Schiaffo ingiustificato
Schiaffo ingiustificato
Non si tratta di velleitarismi, ma di valutare fatti concreti: l'Italia ha aperto le sue basi alla coalizione e comanda l'embargo navale Nato; l'intelligence italiana dà un contributo rilevante alle azioni dei nostri alleati; l'Italia è investita dalla prima conseguenza del conflitto libico, l'arrivo sulle nostre coste di un notevole numero di migranti. Davvero, in queste condizioni, può essere considerata comprensibile o accettabile la sua esclusione da un contatto importante e altamente simbolico per il messaggio che contiene (e che è rivolto anche ai libici)? Davvero la signora Merkel, astenuta all'Onu, non partecipante alle operazioni, lontana dalla scena, va presa a bordo e noi no?
È inevitabile pensare che abbia prevalso un doppio desiderio: quello di rafforzare l'intesa franco-britannica già rinsaldata ieri con una dichiarazione a due, e l'altro di rilanciare il rapporto franco-tedesco che serve, malgrado le sconfitte elettorali, tanto a Sarkò quanto alla Merkel. Mentre Obama, tutto impegnato a fare retromarcia, da queste dispettose alchimie europee deve essersi tenuto alla larga. E se poi il tutto servirà a favorire una redistribuzione degli accordi petroliferi, nessuno dei convitati si metterà a piangere.
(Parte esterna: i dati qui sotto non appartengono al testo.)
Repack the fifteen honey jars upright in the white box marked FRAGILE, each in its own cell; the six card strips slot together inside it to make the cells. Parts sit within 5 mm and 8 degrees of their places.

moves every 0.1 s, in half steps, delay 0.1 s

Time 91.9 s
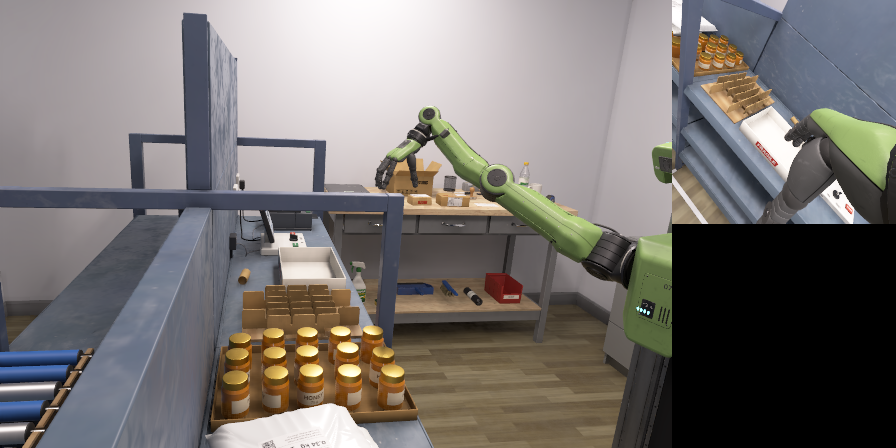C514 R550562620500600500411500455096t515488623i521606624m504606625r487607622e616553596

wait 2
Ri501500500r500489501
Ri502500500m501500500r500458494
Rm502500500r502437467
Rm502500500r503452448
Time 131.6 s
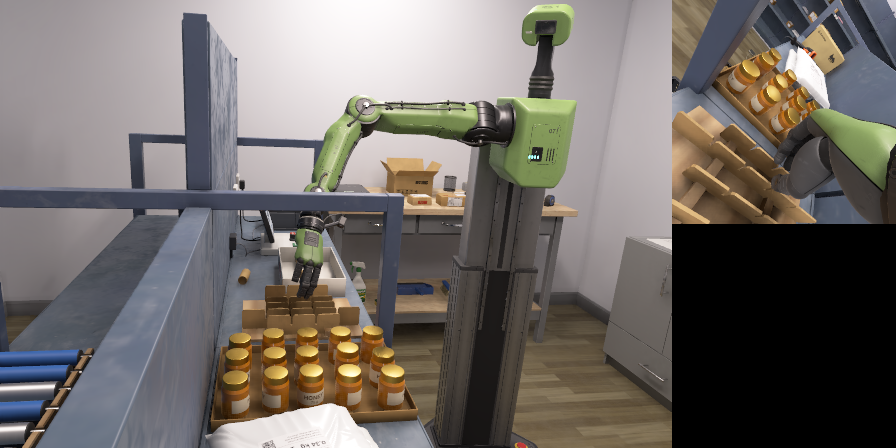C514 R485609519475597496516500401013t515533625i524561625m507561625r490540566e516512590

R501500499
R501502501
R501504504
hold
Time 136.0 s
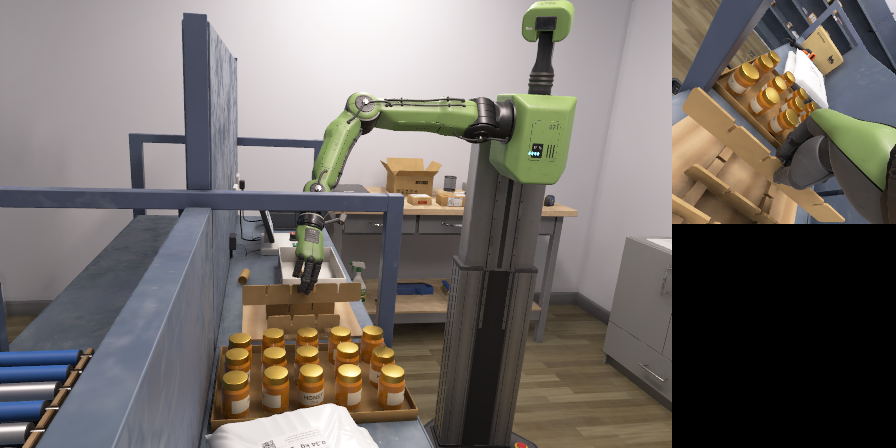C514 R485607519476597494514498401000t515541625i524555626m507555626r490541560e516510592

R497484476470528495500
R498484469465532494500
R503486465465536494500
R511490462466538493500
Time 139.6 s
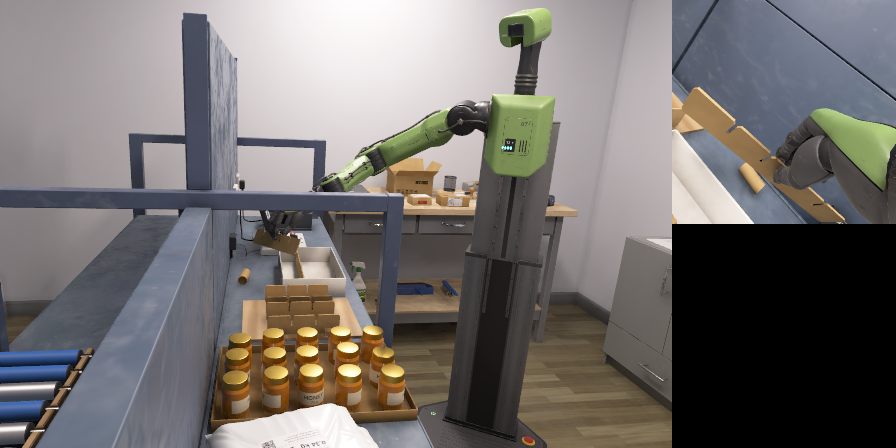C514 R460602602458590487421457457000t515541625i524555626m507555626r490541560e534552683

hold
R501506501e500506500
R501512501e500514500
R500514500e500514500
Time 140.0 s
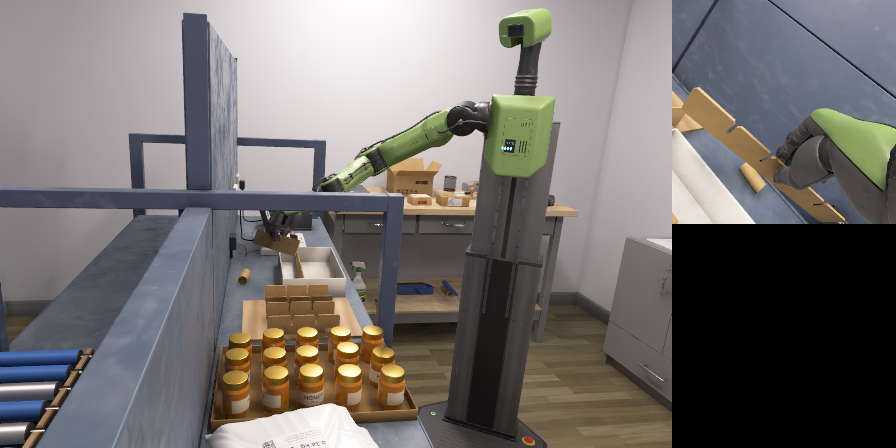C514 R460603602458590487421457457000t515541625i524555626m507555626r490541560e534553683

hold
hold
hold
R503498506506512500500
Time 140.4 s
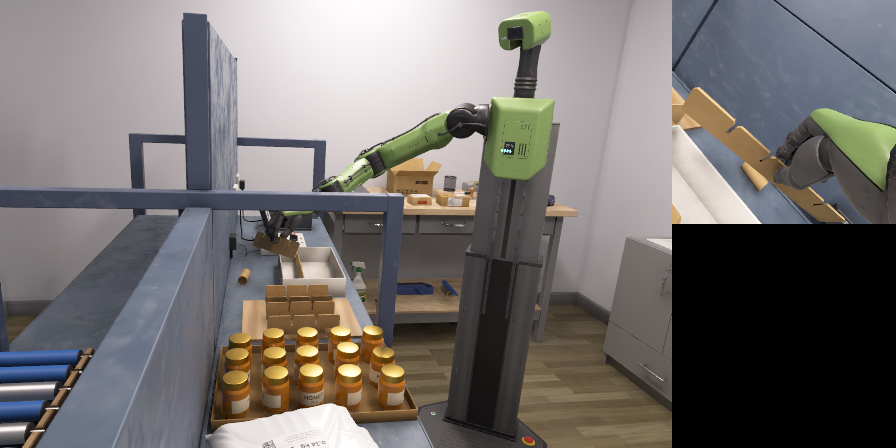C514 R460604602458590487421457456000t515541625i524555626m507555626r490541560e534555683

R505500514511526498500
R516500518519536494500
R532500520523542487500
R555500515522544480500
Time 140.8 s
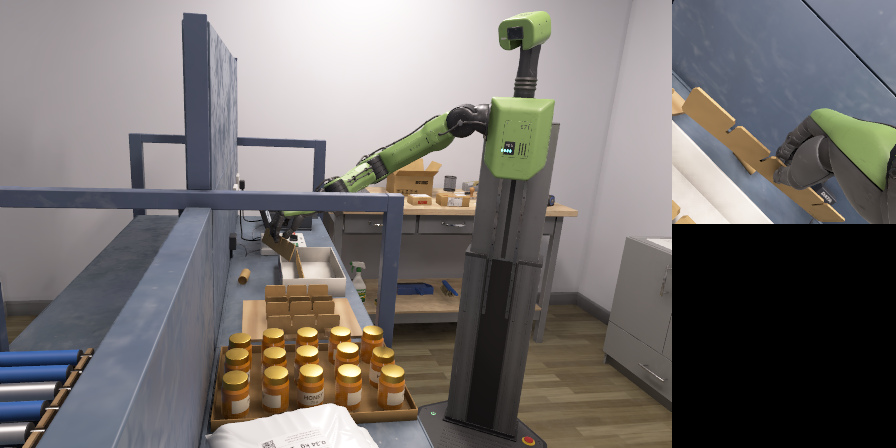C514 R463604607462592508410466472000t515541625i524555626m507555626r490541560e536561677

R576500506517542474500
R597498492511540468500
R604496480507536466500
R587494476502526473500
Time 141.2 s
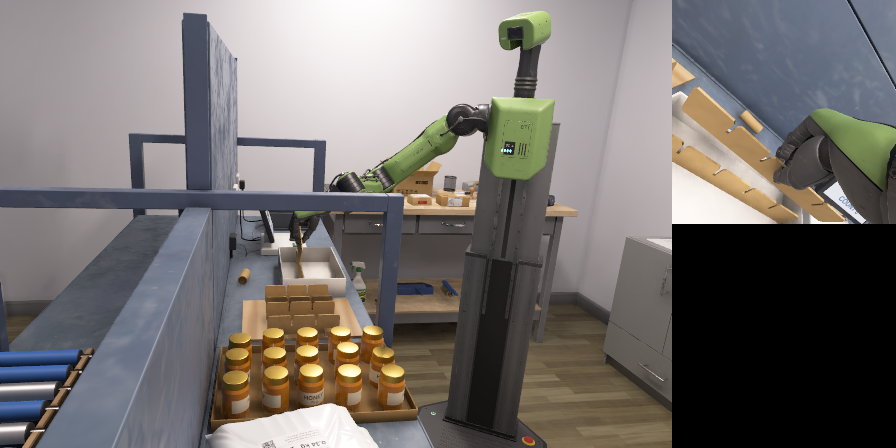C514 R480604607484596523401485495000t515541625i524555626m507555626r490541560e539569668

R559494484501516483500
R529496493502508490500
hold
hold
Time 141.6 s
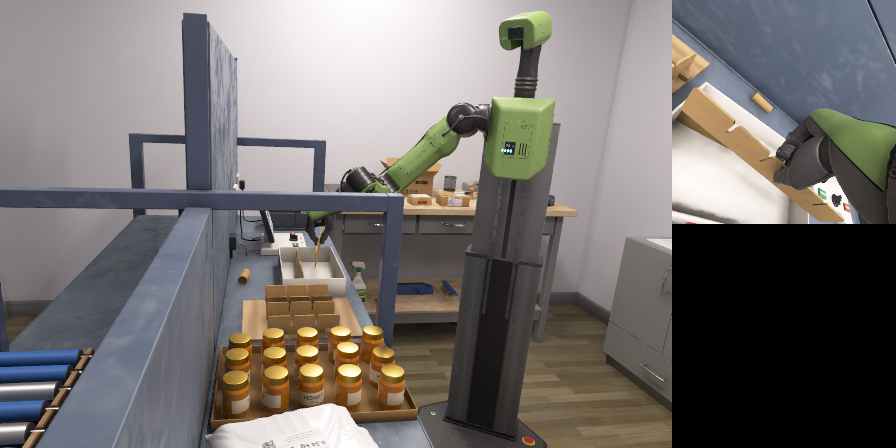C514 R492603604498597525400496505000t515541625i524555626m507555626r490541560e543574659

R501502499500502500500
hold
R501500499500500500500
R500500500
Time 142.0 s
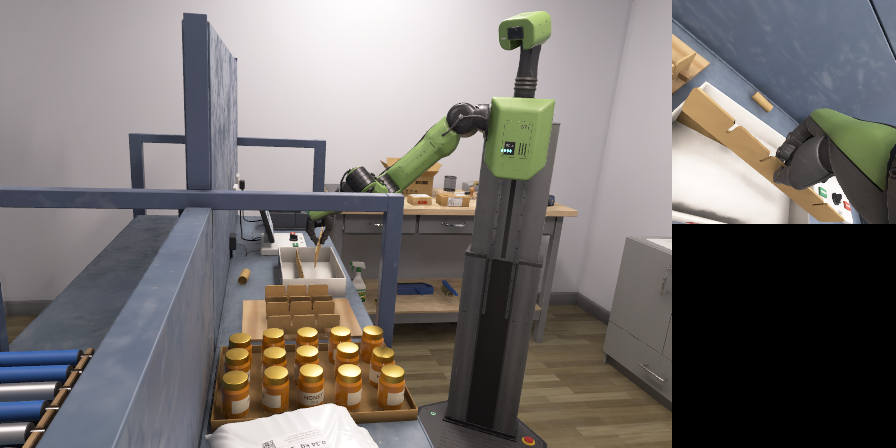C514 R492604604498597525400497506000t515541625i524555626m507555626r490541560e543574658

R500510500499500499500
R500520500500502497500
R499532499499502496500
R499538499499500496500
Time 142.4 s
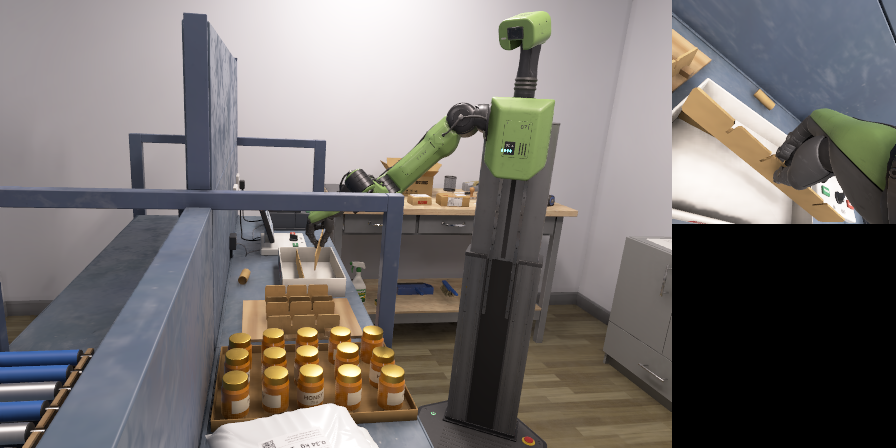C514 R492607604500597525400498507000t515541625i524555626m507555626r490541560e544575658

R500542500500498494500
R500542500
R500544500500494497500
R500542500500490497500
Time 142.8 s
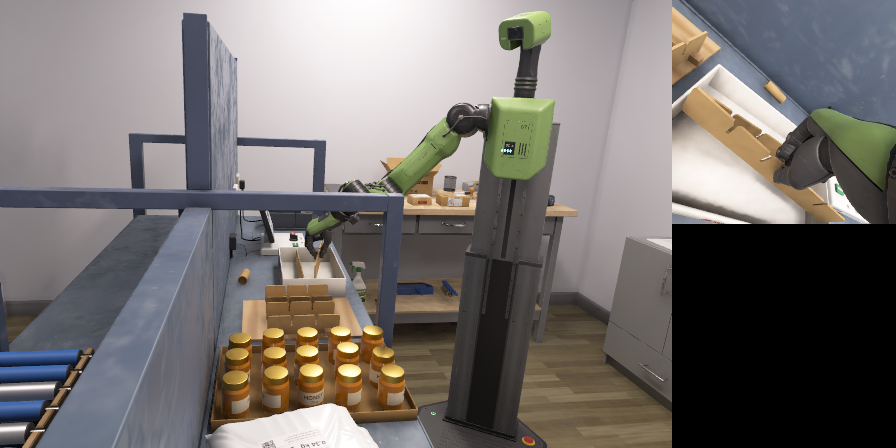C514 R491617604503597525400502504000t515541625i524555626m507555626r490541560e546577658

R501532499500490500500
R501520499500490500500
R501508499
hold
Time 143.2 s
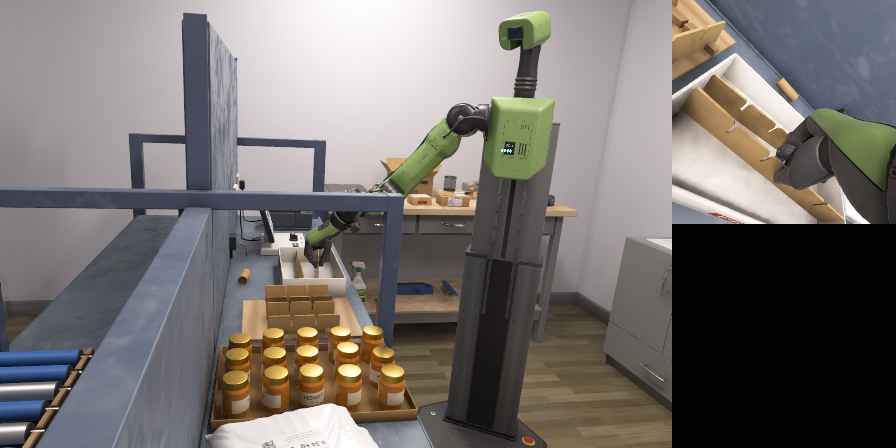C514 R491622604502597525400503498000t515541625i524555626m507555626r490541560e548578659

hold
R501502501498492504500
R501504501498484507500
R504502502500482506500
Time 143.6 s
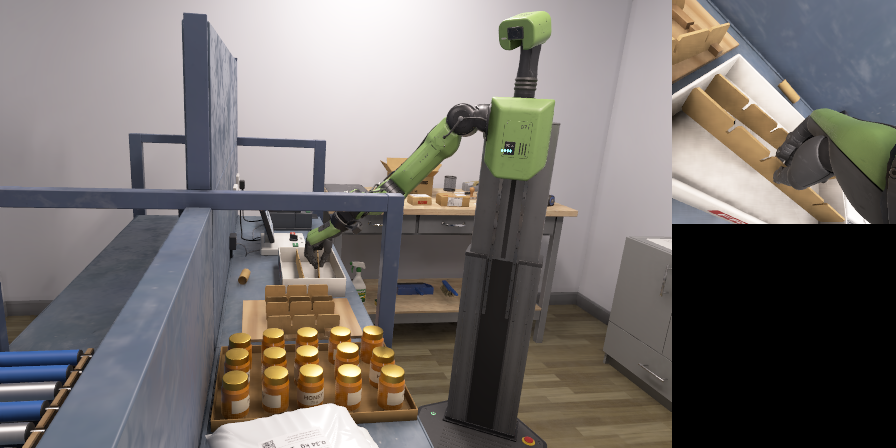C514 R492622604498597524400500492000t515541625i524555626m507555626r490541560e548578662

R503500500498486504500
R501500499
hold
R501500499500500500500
Ma qui, dopo la sacrosanta indignazione, viene il momento di riflettere su noi stessi. Sapevamo da prima che il peso dell'Italia odierna sulla scena internazionale non è dei più rilevanti e del resto non è mai stato, anche in passato, tale da metterci tra i Grandi. A guardar bene, però, la crisi libica ha aggiunto qualcosa. I maggiori Paesi occidentali (Germania inclusa?) concordano nell'auspicare e nel ricercare a suon di bombe la caduta di Gheddafi. Berlusconi invece prima si dice addolorato per il Raìs e annuncia che i nostri aerei non spareranno, poi rinuncia all'iniziale idea della mediazione e per bocca del ministro Frattini cerca un dialogo negoziale simile a quello che cercano gli altri, perché non considera possibile la permanenza di Gheddafi al potere.